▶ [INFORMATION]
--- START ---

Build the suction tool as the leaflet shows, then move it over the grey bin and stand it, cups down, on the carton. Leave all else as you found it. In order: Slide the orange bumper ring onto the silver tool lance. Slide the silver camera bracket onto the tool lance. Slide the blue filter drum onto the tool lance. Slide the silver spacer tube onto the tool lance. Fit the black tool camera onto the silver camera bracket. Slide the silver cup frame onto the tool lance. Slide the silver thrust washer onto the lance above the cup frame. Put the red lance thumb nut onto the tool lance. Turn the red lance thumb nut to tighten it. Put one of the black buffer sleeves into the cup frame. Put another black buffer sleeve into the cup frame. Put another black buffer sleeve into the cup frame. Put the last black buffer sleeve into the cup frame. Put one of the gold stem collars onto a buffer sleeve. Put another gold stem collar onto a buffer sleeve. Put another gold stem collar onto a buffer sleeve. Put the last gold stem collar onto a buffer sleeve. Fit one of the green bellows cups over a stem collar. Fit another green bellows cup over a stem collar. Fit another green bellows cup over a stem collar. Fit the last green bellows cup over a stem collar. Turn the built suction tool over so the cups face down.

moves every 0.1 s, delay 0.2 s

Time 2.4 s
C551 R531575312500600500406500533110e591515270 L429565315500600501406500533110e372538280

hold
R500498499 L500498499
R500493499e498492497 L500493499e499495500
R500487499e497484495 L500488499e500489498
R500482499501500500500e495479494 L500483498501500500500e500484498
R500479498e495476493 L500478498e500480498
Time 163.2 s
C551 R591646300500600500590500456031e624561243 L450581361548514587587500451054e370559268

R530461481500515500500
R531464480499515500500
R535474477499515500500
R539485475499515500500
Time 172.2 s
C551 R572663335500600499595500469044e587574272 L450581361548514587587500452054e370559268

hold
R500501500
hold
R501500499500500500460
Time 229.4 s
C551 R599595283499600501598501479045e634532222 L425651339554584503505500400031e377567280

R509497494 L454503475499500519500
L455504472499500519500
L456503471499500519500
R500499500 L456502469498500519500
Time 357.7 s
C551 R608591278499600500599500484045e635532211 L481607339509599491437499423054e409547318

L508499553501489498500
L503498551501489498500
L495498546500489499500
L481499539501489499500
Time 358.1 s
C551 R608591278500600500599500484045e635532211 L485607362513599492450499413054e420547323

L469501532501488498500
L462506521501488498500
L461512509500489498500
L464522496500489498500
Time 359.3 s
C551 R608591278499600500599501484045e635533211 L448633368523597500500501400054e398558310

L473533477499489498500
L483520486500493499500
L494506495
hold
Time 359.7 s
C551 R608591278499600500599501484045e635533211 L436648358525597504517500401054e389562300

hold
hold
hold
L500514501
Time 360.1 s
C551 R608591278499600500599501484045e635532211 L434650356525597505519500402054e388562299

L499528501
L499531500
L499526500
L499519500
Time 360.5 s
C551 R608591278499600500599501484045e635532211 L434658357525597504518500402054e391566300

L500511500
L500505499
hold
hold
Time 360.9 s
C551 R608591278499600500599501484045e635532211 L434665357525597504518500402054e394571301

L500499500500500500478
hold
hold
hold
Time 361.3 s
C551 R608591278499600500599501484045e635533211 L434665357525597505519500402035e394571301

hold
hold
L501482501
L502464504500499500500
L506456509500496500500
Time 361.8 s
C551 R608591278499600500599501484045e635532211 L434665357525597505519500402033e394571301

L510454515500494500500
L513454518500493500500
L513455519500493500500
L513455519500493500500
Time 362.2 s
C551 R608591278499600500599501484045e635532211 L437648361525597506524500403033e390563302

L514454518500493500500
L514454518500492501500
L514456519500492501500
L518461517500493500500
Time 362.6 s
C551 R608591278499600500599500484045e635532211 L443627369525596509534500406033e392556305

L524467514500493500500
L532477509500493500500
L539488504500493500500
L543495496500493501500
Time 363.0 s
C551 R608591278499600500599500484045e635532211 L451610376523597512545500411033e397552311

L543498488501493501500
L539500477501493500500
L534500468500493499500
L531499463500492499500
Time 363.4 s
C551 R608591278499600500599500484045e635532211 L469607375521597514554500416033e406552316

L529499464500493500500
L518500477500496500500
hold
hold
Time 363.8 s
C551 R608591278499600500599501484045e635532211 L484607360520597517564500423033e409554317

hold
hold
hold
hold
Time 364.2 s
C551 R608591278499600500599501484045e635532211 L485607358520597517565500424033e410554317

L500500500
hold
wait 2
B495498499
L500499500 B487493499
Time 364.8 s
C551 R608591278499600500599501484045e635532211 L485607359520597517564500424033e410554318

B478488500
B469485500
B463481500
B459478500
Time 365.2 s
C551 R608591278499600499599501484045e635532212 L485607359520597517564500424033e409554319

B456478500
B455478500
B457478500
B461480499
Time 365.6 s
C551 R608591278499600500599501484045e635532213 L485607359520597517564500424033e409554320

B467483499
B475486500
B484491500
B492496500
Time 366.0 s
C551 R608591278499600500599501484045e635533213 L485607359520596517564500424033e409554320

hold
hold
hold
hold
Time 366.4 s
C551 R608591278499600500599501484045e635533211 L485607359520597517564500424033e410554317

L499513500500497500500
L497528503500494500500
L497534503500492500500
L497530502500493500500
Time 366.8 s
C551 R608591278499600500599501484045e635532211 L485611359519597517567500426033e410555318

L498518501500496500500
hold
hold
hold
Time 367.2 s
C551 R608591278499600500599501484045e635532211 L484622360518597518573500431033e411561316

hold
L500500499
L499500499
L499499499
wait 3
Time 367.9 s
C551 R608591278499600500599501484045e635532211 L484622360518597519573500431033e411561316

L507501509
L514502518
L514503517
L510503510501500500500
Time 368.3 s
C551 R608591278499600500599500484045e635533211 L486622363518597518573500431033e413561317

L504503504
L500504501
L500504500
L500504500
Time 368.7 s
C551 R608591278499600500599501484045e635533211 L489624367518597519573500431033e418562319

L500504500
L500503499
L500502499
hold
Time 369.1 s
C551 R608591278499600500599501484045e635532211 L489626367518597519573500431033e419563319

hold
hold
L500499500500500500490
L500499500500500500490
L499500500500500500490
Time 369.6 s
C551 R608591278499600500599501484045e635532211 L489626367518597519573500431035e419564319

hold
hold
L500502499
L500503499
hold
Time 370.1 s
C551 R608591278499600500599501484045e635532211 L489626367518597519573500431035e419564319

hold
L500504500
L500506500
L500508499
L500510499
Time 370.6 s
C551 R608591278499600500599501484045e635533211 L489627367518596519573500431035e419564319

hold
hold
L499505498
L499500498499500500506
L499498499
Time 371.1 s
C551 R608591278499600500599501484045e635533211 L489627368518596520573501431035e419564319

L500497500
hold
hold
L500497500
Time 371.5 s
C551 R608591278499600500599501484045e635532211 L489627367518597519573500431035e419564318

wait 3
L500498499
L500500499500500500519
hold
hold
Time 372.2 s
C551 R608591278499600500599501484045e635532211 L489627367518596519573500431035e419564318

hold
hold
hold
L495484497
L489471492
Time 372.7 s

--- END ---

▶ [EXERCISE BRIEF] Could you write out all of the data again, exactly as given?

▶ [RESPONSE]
Build the suction tool as the leaflet shows, then move it over the grey bin and stand it, cups down, on the carton. Leave all else as you found it. In order: Slide the orange bumper ring onto the silver tool lance. Slide the silver camera bracket onto the tool lance. Slide the blue filter drum onto the tool lance. Slide the silver spacer tube onto the tool lance. Fit the black tool camera onto the silver camera bracket. Slide the silver cup frame onto the tool lance. Slide the silver thrust washer onto the lance above the cup frame. Put the red lance thumb nut onto the tool lance. Turn the red lance thumb nut to tighten it. Put one of the black buffer sleeves into the cup frame. Put another black buffer sleeve into the cup frame. Put another black buffer sleeve into the cup frame. Put the last black buffer sleeve into the cup frame. Put one of the gold stem collars onto a buffer sleeve. Put another gold stem collar onto a buffer sleeve. Put another gold stem collar onto a buffer sleeve. Put the last gold stem collar onto a buffer sleeve. Fit one of the green bellows cups over a stem collar. Fit another green bellows cup over a stem collar. Fit another green bellows cup over a stem collar. Fit the last green bellows cup over a stem collar. Turn the built suction tool over so the cups face down.

moves every 0.1 s, delay 0.2 s

Time 2.4 s
C551 R531575312500600500406500533110e591515270 L429565315500600501406500533110e372538280

hold
R500498499 L500498499
R500493499e498492497 L500493499e499495500
R500487499e497484495 L500488499e500489498
R500482499501500500500e495479494 L500483498501500500500e500484498
R500479498e495476493 L500478498e500480498
Time 163.2 s
C551 R591646300500600500590500456031e624561243 L450581361548514587587500451054e370559268

R530461481500515500500
R531464480499515500500
R535474477499515500500
R539485475499515500500
Time 172.2 s
C551 R572663335500600499595500469044e587574272 L450581361548514587587500452054e370559268

hold
R500501500
hold
R501500499500500500460
Time 229.4 s
C551 R599595283499600501598501479045e634532222 L425651339554584503505500400031e377567280

R509497494 L454503475499500519500
L455504472499500519500
L456503471499500519500
R500499500 L456502469498500519500
Time 357.7 s
C551 R608591278499600500599500484045e635532211 L481607339509599491437499423054e409547318

L508499553501489498500
L503498551501489498500
L495498546500489499500
L481499539501489499500
Time 358.1 s
C551 R608591278500600500599500484045e635532211 L485607362513599492450499413054e420547323

L469501532501488498500
L462506521501488498500
L461512509500489498500
L464522496500489498500
Time 359.3 s
C551 R608591278499600500599501484045e635533211 L448633368523597500500501400054e398558310

L473533477499489498500
L483520486500493499500
L494506495
hold
Time 359.7 s
C551 R608591278499600500599501484045e635533211 L436648358525597504517500401054e389562300

hold
hold
hold
L500514501
Time 360.1 s
C551 R608591278499600500599501484045e635532211 L434650356525597505519500402054e388562299

L499528501
L499531500
L499526500
L499519500
Time 360.5 s
C551 R608591278499600500599501484045e635532211 L434658357525597504518500402054e391566300

L500511500
L500505499
hold
hold
Time 360.9 s
C551 R608591278499600500599501484045e635532211 L434665357525597504518500402054e394571301

L500499500500500500478
hold
hold
hold
Time 361.3 s
C551 R608591278499600500599501484045e635533211 L434665357525597505519500402035e394571301

hold
hold
L501482501
L502464504500499500500
L506456509500496500500
Time 361.8 s
C551 R608591278499600500599501484045e635532211 L434665357525597505519500402033e394571301

L510454515500494500500
L513454518500493500500
L513455519500493500500
L513455519500493500500
Time 362.2 s
C551 R608591278499600500599501484045e635532211 L437648361525597506524500403033e390563302

L514454518500493500500
L514454518500492501500
L514456519500492501500
L518461517500493500500
Time 362.6 s
C551 R608591278499600500599500484045e635532211 L443627369525596509534500406033e392556305

L524467514500493500500
L532477509500493500500
L539488504500493500500
L543495496500493501500
Time 363.0 s
C551 R608591278499600500599500484045e635532211 L451610376523597512545500411033e397552311

L543498488501493501500
L539500477501493500500
L534500468500493499500
L531499463500492499500
Time 363.4 s
C551 R608591278499600500599500484045e635532211 L469607375521597514554500416033e406552316

L529499464500493500500
L518500477500496500500
hold
hold
Time 363.8 s
C551 R608591278499600500599501484045e635532211 L484607360520597517564500423033e409554317

hold
hold
hold
hold
Time 364.2 s
C551 R608591278499600500599501484045e635532211 L485607358520597517565500424033e410554317

L500500500
hold
wait 2
B495498499
L500499500 B487493499
Time 364.8 s
C551 R608591278499600500599501484045e635532211 L485607359520597517564500424033e410554318

B478488500
B469485500
B463481500
B459478500
Time 365.2 s
C551 R608591278499600499599501484045e635532212 L485607359520597517564500424033e409554319

B456478500
B455478500
B457478500
B461480499
Time 365.6 s
C551 R608591278499600500599501484045e635532213 L485607359520597517564500424033e409554320

B467483499
B475486500
B484491500
B492496500
Time 366.0 s
C551 R608591278499600500599501484045e635533213 L485607359520596517564500424033e409554320

hold
hold
hold
hold
Time 366.4 s
C551 R608591278499600500599501484045e635533211 L485607359520597517564500424033e410554317

L499513500500497500500
L497528503500494500500
L497534503500492500500
L497530502500493500500
Time 366.8 s
C551 R608591278499600500599501484045e635532211 L485611359519597517567500426033e410555318

L498518501500496500500
hold
hold
hold
Time 367.2 s
C551 R608591278499600500599501484045e635532211 L484622360518597518573500431033e411561316

hold
L500500499
L499500499
L499499499
wait 3
Time 367.9 s
C551 R608591278499600500599501484045e635532211 L484622360518597519573500431033e411561316

L507501509
L514502518
L514503517
L510503510501500500500
Time 368.3 s
C551 R608591278499600500599500484045e635533211 L486622363518597518573500431033e413561317

L504503504
L500504501
L500504500
L500504500
Time 368.7 s
C551 R608591278499600500599501484045e635533211 L489624367518597519573500431033e418562319

L500504500
L500503499
L500502499
hold
Time 369.1 s
C551 R608591278499600500599501484045e635532211 L489626367518597519573500431033e419563319

hold
hold
L500499500500500500490
L500499500500500500490
L499500500500500500490
Time 369.6 s
C551 R608591278499600500599501484045e635532211 L489626367518597519573500431035e419564319

hold
hold
L500502499
L500503499
hold
Time 370.1 s
C551 R608591278499600500599501484045e635532211 L489626367518597519573500431035e419564319

hold
L500504500
L500506500
L500508499
L500510499
Time 370.6 s
C551 R608591278499600500599501484045e635533211 L489627367518596519573500431035e419564319

hold
hold
L499505498
L499500498499500500506
L499498499
Time 371.1 s
C551 R608591278499600500599501484045e635533211 L489627368518596520573501431035e419564319

L500497500
hold
hold
L500497500
Time 371.5 s
C551 R608591278499600500599501484045e635532211 L489627367518597519573500431035e419564318

wait 3
L500498499
L500500499500500500519
hold
hold
Time 372.2 s
C551 R608591278499600500599501484045e635532211 L489627367518596519573500431035e419564318

hold
hold
hold
L495484497
L489471492
Time 372.7 s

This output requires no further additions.